As she ran from him she caught up, with one hand, a bronze statuette of a muscular man with two rearing horses, and slung it through another window. Then, when she had barely eluded his clutching fingers by squeezing between two huge mahogany
sideboards, she picked up a vase. It made a great noise as it went through a third window and burst on the concrete of the street.
Starling reacted according to type. He brought out his pistol. “Stop it!” he shouted. “Stop it, or I’ll shoot!”
The pressure of swift and alarming events made him forget that the girl could not hear him. It seemed that she just wasn’t heeding him. She was defying him. He saw her lift a small but ornate lacquered chair, and run at a window with it.

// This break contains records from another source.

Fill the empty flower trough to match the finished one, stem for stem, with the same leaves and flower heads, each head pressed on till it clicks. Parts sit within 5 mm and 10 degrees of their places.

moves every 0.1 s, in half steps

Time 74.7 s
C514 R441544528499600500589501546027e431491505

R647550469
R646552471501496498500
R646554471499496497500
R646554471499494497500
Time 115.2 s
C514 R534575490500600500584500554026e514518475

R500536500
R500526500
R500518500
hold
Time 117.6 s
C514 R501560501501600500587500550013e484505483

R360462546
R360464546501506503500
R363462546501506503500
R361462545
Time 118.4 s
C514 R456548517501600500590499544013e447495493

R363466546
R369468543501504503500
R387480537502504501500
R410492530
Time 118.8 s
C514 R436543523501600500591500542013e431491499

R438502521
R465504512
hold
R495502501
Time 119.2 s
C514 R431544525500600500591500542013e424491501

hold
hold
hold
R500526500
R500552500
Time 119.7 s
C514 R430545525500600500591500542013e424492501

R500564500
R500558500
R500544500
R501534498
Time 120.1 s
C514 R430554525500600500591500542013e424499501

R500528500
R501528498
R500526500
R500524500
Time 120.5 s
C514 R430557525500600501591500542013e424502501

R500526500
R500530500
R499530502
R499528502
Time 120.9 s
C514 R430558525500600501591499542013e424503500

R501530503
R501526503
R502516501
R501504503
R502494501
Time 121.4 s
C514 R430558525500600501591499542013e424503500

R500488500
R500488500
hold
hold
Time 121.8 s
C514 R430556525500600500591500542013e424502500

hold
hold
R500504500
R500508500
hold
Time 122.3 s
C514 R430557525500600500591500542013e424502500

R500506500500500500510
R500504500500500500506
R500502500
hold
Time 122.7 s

At that moment he had only one thought and one intention; to stop the infernal din. “I’ll shoot!” he threatened.
She knew that she was temporarily out of his reach. She never looked at him. A second chair followed the first.
He fired one shot. She heard neither the report of the pistol nor the smack of the bullet as it struck the wall behind her. She reached for a bronze ornament. He fired again. He was not an expert with a pistol. It was the third shot which struck her and sent her reeling against the broken glass in the window frame.
2
Devery persuaded Martineau to turn up his nose at a hotel breakfast. “Come round the corner with me and see my girl,” he urged. “She’ll be delighted to meet you.” He smacked his lips. “There’ll be ham and eggs, I wouldn’t be surprised. Plenty on your plate.”
“But it’s after ten o’clock,” Martineau demurred.
“That makes no difference,” he was assured. “She’ll have ’em ready in a jiffy. She’s as good as gold.”
They left the hotel, and they were walking along Lacy Street when they heard the first crash. They stopped and stared around. Traffic was running smoothly: there was no commotion. “Somebody smashed a window somewhere,” Devery commented as they walked on.
They did not hear the second and third crashes, because those were in Little Sefton Street, but when they turned the corner into the alley they saw a uniformed policeman run past the other end.